I'll stop flogging the dead horse after this, but -- how would a go/no-go gauge be set up for that operation, based on your proposed "specification" for that feature, which provides an instruction for creating the feature, but no specification for its dimensions?

hint - following your "specification", you will produce a feature that is not .225 in diameter. I think it's reasonable to assume that the design intent, is a feature .225 in diameter, as that is the specification that the designer provided. How will you arrive at that design intent, to create a go/no-go gauge for the feature, from your instruction?

As an aside, since one must do exactly the same math (with the application of some additional assumptions) to derive the actual design intent from your "specification" so that the feature can actually be checked, why do you think that providing the instruction, rather than the feature specification, is somehow advantageous?

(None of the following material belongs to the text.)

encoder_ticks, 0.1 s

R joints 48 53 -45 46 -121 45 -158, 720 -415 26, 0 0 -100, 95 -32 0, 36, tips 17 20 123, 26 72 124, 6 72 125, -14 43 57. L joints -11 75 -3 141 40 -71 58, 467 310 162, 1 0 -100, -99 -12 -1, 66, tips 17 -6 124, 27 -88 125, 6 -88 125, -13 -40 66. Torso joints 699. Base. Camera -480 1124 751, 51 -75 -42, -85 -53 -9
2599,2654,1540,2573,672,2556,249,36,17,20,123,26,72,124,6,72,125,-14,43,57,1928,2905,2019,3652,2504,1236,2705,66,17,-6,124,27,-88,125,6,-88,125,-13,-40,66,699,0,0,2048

On aircraft, the inspectors had the gauges, and checked the holes to make sure they were in conformance with the print.
What exactly does conformance with "82 degree countersink, .129 deep" mean? It is not a specification to which there can be conformance or non-conformance. It's an instruction. How do your inspectors know which gauges to use, if the feature specification is not on the print?

As far as your example of a countersink. I wouldn't even use the tool illustrated. It's not even a precision tool, since there is no reference point on it, to set it from. It is for farmers and carpenters to make a countersink with. That tool could not be used to produce a precision countersink without trial and error, which is no way to produce a quality part. If you are going to take the time to do a set-up and test with that countersink, then take the setup down to drill the next hole, then set it up again and trial-test it again, you will soon learn why standardized tools exist. You can do it, but it will be MUCH cheaper and faster to use a industry standard tool. That's why they exist.
If you can show me a standard production countersink with a pilot that varies from every other standard production countersink, I would like to see the shop using it.
I have dozens of them, and they are all standard for their size and configuration. I can put the correct size countersink, in the correct spot, and know it will be right the first hole.
My apologies, that was just the immediate first one of the designs that illustrated the problem with providing instructions rather than specifications in a print, that came up in a quick search. Many zero-flute countersinks in larger sizes have blunt tips. Many countersinks for larger bores use indexable inserts and have blunt noses. Thru-coolant countersinks don't have a nose at all. If you're not familiar with them, you should really look at what large-scale production uses.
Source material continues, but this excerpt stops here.